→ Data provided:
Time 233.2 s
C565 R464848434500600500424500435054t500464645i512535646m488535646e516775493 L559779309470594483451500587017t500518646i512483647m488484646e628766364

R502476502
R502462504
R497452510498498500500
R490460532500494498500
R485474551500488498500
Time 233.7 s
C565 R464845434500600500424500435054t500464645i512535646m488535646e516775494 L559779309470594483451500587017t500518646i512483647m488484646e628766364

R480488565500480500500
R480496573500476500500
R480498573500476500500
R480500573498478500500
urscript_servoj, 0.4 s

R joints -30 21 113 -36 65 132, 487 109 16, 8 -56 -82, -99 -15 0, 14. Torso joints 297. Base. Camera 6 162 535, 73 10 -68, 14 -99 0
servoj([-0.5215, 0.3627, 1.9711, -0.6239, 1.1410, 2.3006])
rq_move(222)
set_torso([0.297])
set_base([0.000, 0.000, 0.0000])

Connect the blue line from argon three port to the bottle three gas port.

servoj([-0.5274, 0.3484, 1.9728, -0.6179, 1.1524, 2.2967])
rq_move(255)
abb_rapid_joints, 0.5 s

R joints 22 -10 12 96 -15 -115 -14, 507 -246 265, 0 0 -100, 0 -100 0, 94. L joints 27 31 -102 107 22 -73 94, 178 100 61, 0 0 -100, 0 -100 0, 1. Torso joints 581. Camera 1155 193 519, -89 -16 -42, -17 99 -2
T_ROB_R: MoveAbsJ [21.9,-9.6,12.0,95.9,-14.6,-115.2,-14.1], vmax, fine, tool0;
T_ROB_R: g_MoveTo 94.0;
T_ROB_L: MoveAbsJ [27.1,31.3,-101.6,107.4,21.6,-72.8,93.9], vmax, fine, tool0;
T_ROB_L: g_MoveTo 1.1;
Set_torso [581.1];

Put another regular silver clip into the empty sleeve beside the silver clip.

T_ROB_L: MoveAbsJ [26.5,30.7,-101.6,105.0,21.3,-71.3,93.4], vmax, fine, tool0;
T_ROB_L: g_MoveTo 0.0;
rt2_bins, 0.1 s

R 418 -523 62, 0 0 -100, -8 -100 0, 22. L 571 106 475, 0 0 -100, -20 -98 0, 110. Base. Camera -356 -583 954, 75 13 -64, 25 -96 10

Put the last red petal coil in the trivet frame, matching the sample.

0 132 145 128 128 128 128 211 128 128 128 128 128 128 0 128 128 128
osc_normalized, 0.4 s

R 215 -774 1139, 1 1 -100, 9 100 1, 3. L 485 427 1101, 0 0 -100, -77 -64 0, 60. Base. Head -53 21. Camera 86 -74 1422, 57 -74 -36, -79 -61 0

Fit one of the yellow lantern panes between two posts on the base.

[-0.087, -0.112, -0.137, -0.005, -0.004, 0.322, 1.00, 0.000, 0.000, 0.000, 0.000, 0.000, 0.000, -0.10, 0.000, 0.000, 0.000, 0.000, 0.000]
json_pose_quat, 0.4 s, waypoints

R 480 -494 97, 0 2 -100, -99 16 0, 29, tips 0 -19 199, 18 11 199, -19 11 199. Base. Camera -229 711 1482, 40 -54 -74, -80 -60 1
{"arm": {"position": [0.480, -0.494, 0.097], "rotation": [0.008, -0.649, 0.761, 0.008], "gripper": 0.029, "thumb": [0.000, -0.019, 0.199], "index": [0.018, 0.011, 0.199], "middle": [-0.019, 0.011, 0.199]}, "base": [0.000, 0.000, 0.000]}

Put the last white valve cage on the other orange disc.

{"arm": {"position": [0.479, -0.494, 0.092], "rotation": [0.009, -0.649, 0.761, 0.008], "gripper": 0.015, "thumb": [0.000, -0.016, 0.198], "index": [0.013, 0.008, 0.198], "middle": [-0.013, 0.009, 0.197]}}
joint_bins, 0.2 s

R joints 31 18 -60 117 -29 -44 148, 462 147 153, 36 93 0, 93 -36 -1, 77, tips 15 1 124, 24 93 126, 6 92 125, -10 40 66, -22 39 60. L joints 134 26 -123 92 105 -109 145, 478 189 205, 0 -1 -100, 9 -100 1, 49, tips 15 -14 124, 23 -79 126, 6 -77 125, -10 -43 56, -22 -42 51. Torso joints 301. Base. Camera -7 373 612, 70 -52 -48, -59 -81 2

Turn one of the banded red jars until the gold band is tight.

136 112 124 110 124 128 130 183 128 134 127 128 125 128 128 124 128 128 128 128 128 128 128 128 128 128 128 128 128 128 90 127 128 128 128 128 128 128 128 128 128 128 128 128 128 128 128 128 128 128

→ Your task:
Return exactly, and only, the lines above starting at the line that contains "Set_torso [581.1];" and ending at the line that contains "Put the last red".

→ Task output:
Set_torso [581.1];

Put another regular silver clip into the empty sleeve beside the silver clip.

T_ROB_L: MoveAbsJ [26.5,30.7,-101.6,105.0,21.3,-71.3,93.4], vmax, fine, tool0;
T_ROB_L: g_MoveTo 0.0;
rt2_bins, 0.1 s

R 418 -523 62, 0 0 -100, -8 -100 0, 22. L 571 106 475, 0 0 -100, -20 -98 0, 110. Base. Camera -356 -583 954, 75 13 -64, 25 -96 10

Put the last red petal coil in the trivet frame, matching the sample.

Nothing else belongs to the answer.